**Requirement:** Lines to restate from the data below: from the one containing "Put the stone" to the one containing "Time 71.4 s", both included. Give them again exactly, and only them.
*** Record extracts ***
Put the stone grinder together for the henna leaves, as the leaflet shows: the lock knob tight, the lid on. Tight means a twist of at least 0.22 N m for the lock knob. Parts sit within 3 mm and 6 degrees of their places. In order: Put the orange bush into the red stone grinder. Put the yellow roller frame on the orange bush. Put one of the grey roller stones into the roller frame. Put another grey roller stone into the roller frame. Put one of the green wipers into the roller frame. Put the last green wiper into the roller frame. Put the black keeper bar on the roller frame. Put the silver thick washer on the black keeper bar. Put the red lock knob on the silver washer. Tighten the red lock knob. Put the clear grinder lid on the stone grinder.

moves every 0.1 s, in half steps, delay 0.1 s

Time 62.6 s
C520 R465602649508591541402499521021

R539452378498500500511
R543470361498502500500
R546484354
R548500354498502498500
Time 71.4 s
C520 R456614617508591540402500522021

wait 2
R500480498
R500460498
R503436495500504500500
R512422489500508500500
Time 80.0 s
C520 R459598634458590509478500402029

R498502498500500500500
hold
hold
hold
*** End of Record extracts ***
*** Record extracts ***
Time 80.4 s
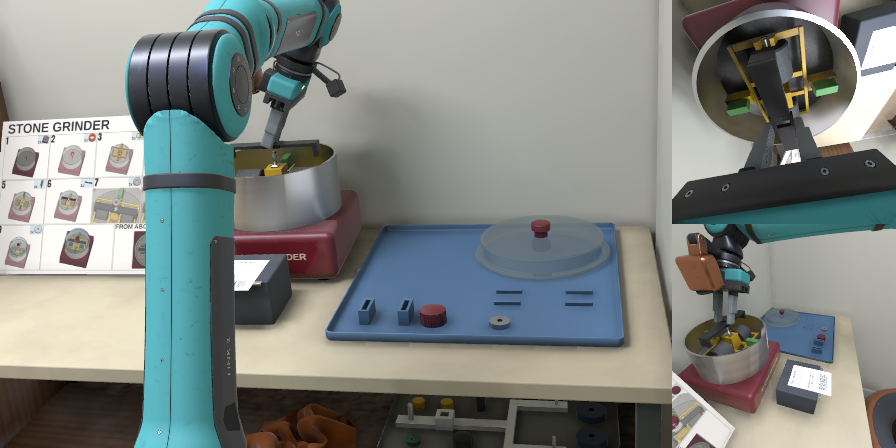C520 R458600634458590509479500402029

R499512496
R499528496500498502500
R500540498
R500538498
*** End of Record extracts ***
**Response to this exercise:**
Put the stone grinder together for the henna leaves, as the leaflet shows: the lock knob tight, the lid on. Tight means a twist of at least 0.22 N m for the lock knob. Parts sit within 3 mm and 6 degrees of their places. In order: Put the orange bush into the red stone grinder. Put the yellow roller frame on the orange bush. Put one of the grey roller stones into the roller frame. Put another grey roller stone into the roller frame. Put one of the green wipers into the roller frame. Put the last green wiper into the roller frame. Put the black keeper bar on the roller frame. Put the silver thick washer on the black keeper bar. Put the red lock knob on the silver washer. Tighten the red lock knob. Put the clear grinder lid on the stone grinder.

moves every 0.1 s, in half steps, delay 0.1 s

Time 62.6 s
C520 R465602649508591541402499521021

R539452378498500500511
R543470361498502500500
R546484354
R548500354498502498500
Time 71.4 s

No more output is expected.